My letter to the Secretary of State was clearly very poorly written
as it has led to a number of misunderstandings and I have to accept
that, as I wrote the letter, the consequences of those misunderstandings
fall to me. I want to make it very clear that I would not in any
way at any time by either words or actions wish to mislead the
Secretary of State or any of the officials in DFID and I apologised
to Hilary Benn face to face back in April for anything that I
may have got wrong in my letter to him and I am confident that
the Secretary of State accepted that apology in the spirit in
which it was given. Although I am not chairing the Select Committee
in this Parliament, I intend to continue to take a close interest
in international development policy and this Committee can be
confident that, based on the experience of the last four months,
I will be extremely careful about separating my public role from
any private interests.
Chairman: Thank you very much. The Committee
may want to ask you some questions. Mr Dismore?
Q2 Mr Dismore: I would like to ask
you about your relationship with Dr Levy and how it came about.
We have got an account here. You fully accept that Dr Levy is
not one of your constituents. Is he a UK resident?
Tony Baldry: Firstly, I am very
happy to produce my diary to the Committee, but I do not suppose
there was a day, certainly no more than a couple of days, in the
last Parliament when I did not have people coming to see me about
problems relating to international development in one way or another,
NGOs, groups from overseas, or it might be people concerned about
the Lord's Resistance Army from Uganda one day, an NGO concerned
with health the next. I was approached, as I think the evidence
makes clear, by Stuart Polak, whom I have known for many years,
who is Director of the Conservative Friends of Israel. He, I think,
had discovered from his office that I had a close knowledge of,
and close interest with, Sierra Leone and he asked me if I would
meet what I understood to be business colleagues and business
friends of his who had a problem with Sierra Leone. I am perfectly
happy always to meet people who have a problem and they had a
problem, they had a serious problem. If I can just put the test
like this, if this had not been a private company, if it had been
an NGO who had had similar experiences of having one of their
key people evicted from the country and another person being refused
entry clearance to the country, I think the House and colleagues
would feel it pretty churlish of me if I knew the country well
and I had not sought to help them, so that is what I sought to
do. It was clear to me when they came and saw me that they had
a real problem and most of my life, like most of the lives of
members of this Committee, is problem-solving and this was a problem
which I sought to solve.
Q3 Mr Dismore: That was not really
what I asked you though. I think there is a wealth of difference
between an NGO seeking general help in relation to the Lord's
Resistance Army or something in Uganda and somebody trying to
promote their business interests, but the point I come back to
again is that Dr Levy was not your constituent.

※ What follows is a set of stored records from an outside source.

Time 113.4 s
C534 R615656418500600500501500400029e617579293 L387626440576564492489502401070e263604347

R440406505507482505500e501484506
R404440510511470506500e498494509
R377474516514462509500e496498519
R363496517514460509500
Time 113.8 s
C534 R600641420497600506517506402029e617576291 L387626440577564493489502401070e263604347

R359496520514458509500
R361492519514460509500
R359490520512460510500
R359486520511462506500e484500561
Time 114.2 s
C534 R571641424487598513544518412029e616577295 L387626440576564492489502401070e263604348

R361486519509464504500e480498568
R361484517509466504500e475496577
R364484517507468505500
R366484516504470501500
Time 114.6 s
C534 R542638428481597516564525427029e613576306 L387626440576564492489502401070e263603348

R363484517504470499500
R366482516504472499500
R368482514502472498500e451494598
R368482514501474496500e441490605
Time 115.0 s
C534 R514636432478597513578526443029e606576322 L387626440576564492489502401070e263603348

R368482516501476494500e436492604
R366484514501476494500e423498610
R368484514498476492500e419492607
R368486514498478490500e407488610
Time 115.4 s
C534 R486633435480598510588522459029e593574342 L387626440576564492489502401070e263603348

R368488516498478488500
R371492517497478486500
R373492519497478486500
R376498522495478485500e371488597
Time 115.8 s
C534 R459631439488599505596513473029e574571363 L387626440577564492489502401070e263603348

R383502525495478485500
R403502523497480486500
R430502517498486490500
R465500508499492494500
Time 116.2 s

Tony Baldry: No, Dr Levy was not
a constituent.
Q4 Mr Dismore: Do you know whose
constituent he was?
Tony Baldry: No, and, as I say,
I sought to help him
Q5 Mr Dismore: Did you make enquiries
as to whose constituent he was?
Tony Baldry: Can I just answer
the question? I sought to help him because I had a good working
knowledge of Sierra Leone. He had a problem relating to Sierra
Leone and I believed I could help him with that.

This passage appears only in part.